Noszenie okularów może trzykrotnie obniżyć ryzyko zakażenia się koronawirusem. Tak wynika z badania, które przeprowadzili naukowcy z Indii. Wskazali oni, że zmniejszone ryzyko infekcji wiąże się z nawykami osób noszących okulary. Potwierdzają to także lubelscy okuliści.
– Noszenie okularów może chronić przed infekcją koronawirusem – mówi prof. Robert Rejdak, prorektor lubelskiego Uniwersytetu Medycznego i kierownik Kliniki Okulistyki Ogólnej SPSK1 w Lublinie. Osoby, które noszą okulary nie mają nawyku częstego dotykania i pocierania oczu rękami. Dlatego też w tym aspekcie okulary chronią przed koronawirusem.
Maseczki sanitarne osłaniają nos i usta, ale nie chronią oczu przed wnikaniem koronawirusa do organizmu, ostrzega profesor. Nawet mikro kropelka patogenu na spojówce może wywołać chorobę COVID 19. Wirus przenika kanalikami łzowymi z oka do błony śluzowej nosa, a stamtąd do płuc i wywołuje infekcję.
– Okulary chronią przed infekcja w przeciwieństwie do soczewek kontaktowych. Noszenie soczewek kontaktowych w czasie pandemii jest niebezpieczne. Korzystające z nich osoby znacznie częściej pocierają i dotykają oczu w ciągu dnia. Jest to normalna reakcja na ciało obce w oku, ale jednocześnie droga do potencjalnego zakażenia koronawirusem. Brudne ręce w kontakcie z okiem mogą być źródłem infekcji. Wirus nie tylko przenika do organizmu, ale wraz ze łzami może niebezpiecznie się rozprzestrzeniać na zewnątrz – przestrzega prof. Robert Rejdak.
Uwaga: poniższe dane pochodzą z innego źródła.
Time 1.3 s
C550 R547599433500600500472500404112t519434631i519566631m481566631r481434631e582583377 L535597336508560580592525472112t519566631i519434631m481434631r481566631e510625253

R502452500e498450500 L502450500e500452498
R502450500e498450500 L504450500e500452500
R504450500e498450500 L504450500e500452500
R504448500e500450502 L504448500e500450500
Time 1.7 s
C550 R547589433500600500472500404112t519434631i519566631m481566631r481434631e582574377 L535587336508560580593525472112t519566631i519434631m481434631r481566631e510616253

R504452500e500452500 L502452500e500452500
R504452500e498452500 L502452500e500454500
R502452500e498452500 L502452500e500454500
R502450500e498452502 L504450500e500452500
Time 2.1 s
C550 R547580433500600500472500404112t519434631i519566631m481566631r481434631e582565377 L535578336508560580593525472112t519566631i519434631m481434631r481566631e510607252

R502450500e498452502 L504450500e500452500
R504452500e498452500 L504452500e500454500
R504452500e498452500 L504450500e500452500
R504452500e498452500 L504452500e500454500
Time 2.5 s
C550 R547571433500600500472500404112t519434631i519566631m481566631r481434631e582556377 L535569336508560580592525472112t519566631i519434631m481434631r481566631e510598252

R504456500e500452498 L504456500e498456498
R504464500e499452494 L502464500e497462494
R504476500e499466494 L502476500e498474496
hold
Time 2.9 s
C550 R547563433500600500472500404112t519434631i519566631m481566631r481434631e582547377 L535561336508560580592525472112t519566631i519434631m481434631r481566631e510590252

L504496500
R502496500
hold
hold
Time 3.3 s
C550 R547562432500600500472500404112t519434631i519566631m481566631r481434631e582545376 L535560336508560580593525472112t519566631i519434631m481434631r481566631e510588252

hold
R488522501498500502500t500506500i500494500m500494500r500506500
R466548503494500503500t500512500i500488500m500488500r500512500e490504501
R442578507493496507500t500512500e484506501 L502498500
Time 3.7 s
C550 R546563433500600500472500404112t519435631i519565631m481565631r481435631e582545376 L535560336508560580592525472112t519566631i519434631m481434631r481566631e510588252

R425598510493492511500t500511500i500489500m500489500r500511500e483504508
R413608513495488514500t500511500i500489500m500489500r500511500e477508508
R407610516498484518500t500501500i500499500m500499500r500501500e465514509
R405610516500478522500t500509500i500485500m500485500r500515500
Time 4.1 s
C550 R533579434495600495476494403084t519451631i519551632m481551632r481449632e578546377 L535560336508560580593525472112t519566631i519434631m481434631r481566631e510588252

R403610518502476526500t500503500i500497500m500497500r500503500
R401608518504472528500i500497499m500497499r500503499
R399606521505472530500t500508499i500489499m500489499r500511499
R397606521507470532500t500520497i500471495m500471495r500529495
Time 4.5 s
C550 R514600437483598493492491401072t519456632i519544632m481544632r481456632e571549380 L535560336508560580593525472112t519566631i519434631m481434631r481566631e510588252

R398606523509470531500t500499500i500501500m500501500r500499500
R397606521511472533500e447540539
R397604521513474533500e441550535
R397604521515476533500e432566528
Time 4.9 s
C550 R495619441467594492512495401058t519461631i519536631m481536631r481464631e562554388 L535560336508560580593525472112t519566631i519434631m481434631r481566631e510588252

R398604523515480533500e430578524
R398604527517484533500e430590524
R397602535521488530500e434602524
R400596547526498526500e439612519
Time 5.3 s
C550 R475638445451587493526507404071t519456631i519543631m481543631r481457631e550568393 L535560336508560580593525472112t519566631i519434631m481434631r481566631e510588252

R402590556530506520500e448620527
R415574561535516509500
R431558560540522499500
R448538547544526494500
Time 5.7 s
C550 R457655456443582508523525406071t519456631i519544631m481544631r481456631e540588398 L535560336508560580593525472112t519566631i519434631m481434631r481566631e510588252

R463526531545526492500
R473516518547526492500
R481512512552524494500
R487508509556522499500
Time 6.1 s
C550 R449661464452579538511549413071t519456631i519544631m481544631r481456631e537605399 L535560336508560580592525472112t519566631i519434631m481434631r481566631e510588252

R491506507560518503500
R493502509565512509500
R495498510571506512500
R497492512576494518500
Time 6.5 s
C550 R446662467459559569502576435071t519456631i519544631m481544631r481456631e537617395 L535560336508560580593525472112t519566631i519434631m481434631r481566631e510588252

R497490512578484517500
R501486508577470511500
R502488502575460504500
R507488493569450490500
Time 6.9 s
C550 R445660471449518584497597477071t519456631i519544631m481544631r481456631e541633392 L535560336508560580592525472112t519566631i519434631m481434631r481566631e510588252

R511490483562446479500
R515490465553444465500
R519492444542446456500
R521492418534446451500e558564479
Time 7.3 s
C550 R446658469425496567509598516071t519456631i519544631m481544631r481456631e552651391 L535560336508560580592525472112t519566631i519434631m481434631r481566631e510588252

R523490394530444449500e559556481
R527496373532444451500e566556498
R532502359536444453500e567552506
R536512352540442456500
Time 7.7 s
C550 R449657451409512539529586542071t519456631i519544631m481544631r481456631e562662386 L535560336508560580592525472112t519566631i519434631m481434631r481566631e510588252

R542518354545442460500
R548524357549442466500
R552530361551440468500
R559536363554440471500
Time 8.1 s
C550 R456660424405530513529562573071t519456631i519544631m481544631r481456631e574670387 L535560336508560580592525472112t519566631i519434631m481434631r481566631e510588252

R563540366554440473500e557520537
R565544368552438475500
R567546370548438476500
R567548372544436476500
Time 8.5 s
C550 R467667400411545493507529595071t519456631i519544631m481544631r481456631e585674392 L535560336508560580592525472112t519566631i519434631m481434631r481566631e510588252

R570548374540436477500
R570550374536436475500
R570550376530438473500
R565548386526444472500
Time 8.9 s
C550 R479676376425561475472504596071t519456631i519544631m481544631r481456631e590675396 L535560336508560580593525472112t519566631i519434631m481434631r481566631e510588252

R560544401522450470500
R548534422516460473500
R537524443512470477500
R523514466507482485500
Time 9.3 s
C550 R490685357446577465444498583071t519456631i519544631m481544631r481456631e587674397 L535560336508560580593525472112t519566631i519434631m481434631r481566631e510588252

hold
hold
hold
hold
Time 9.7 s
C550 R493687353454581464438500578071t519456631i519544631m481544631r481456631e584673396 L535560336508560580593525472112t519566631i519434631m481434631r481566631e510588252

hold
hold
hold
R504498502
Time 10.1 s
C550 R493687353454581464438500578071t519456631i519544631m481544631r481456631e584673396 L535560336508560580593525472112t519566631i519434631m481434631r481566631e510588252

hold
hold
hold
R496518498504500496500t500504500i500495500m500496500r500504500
Warto stosować się do tych ostrzeżeń i zasad, biorąc pod uwagę, trzecią falę koronawirusa w Polsce. By walczyć z COVID-19 rząd wprowadził nowe przepisy, które dyskwalifikują kominy i maseczki materiałowe jako źródło ochrony. – Mamy blisko 4,8 tys. nowych zakażeń koronawirusem – przekazał minister zdrowia Adam Niedzielski w poniedziałek 1 marca. – Trzeba spodziewać się, że w tym tygodniu liczba zakażeń będzie rosnąć; to absolutnie nie jest jeszcze czas, w którym można mieć jakiekolwiek powody do optymizmu – ocenił szef resortu.